Now we head “home,” up to the east coast of the South Island. We take the Lindis Pass. It’s remote, and barren, but when you get up into the tussock at the top of the Pass it is beautiful, with rolling hills and the play of light and shadow.

View of the tussock-covered hills and valleys of the Lindis Pass

Lindis Pass

From there, it’s all downhill, down through the barren MacKenzie Country, past the three large hydro lakes and power stations on the Waitaki River, where my father used to go fishing (and where I caught my first and last trout), and cousins still holiday as often as possible. We turn inland, crossing the river, and drive through increasingly familiar farmland, where friends from school lived, through a narrow gorge, and arrive at the town where I went to high school. It seems so small now, and I don’t know anyone there anymore, but the streets are still wide, the gardens still lovely, and the huge silos are now covered in murals of local luminaries, including NZ’s first female GP, a local Maori chief, a former NZ Prime Minister who was born in the town, and a local hero and Victoria Cross recipient.

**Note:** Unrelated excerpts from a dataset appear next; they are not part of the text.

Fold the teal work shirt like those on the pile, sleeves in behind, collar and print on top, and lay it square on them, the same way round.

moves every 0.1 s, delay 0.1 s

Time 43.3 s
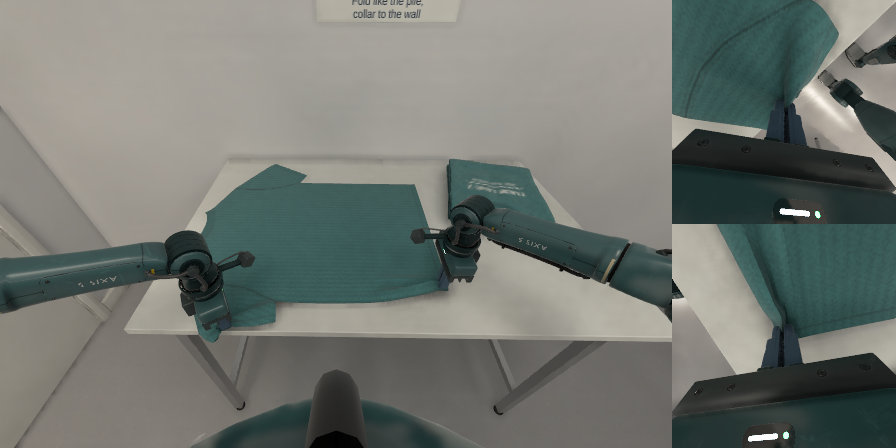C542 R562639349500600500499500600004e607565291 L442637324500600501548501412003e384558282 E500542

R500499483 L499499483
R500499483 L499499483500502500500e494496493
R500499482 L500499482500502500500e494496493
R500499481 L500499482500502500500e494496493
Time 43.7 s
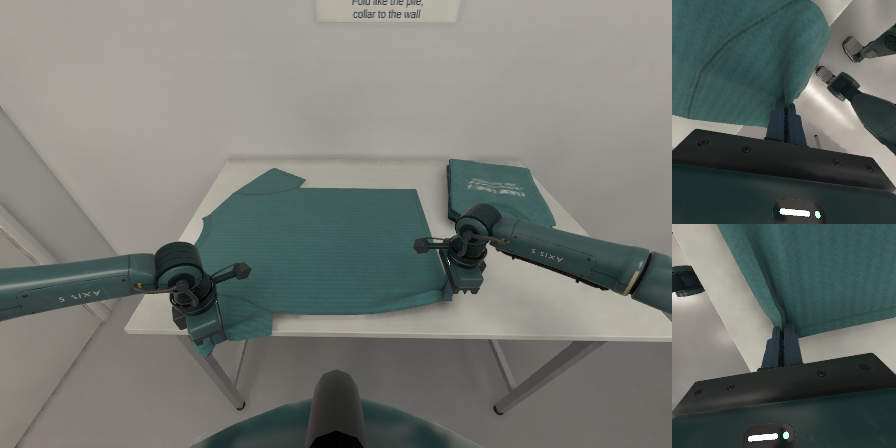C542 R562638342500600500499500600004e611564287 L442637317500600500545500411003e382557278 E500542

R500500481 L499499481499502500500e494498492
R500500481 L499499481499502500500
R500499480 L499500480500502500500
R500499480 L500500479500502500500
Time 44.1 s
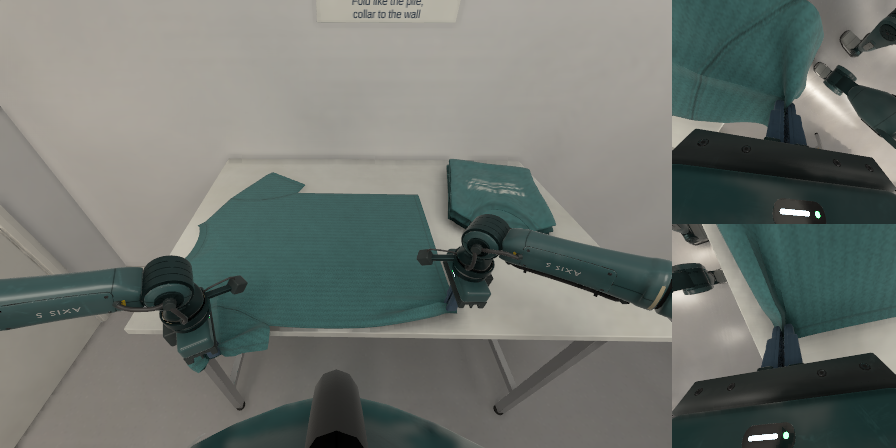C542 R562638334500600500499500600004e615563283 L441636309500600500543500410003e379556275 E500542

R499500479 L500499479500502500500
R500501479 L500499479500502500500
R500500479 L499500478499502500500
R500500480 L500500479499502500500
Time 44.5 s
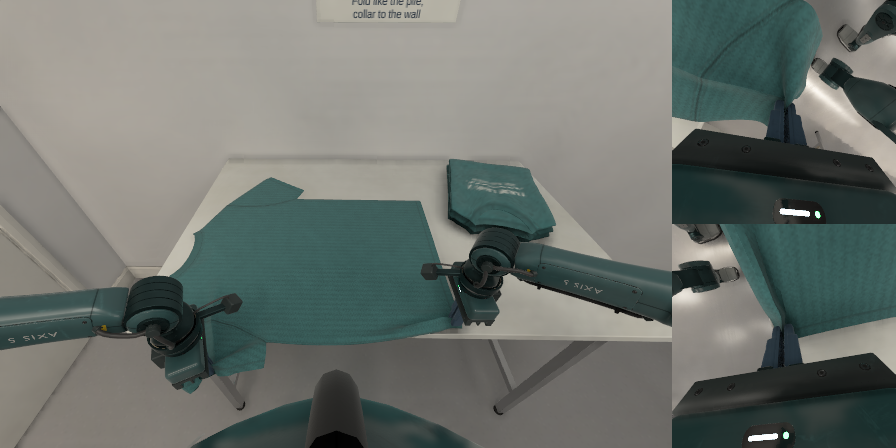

Silos with paintings of a Victoria Cross recipient Eric Batchelor, and Margaret Cruickshank, NZ's first female GP.

Waimate’s painted silos

Once I tear myself away from childhood memories – which always include a detour loop off the main highway down past the farm where I grew up, and these days a stop with my sister about half an hour further north – we’re into the Canterbury plains. They used to be lined with wheat fields when I was a child. These days, dairy beats wheat, fed by irrigation from the several great local rivers. The Southern Alps are now far to the west, but they are almost always visible under the plains big skies.

Christchurch is often an overnight (or two) stop as we head north. A chance to catch up with friends, check on rebuilding progress after the earthquake, and for the Husband to visit the casino. We met here, many moons ago, at university, so it is a city dear to our heart. Continuing on our final leg of the trip, I’ll take you the coastal route north, through the North Canterbury vineyards (where I get a favourite riesling and chardonnay) and then out to the coast, looking out for seals sunning themselves on the rocks, and a stop in Kaikoura, perhaps for some of the local koura (crayfish/lobster) of its name. Our last trip we saw all the new roads, the evidence of rockfalls, and the sea floor that had been lifted high and dry in the 2016 earthquake.

We arrive in the vineyards of Marlborough. Famous the world over for its sauvignon blanc, it is well set up for relaxed vineyard lunches, wine tasting, or staying out surrounded by the vines. We have come here for destination dinners (celebrating our 20th wedding anniversary), quick lunches before or after catching the ferry, relaxed stops of a day or two or three, or just for a weekend break. The chocolate factory is always worth a visit too, before heading back through the narrow gorge to get to Picton, in the heart of the beautiful and tranquil Marlborough Sounds, filled with canoeists and boaties and tourists in their camper vans (though not at the moment), and the ferries taking us home.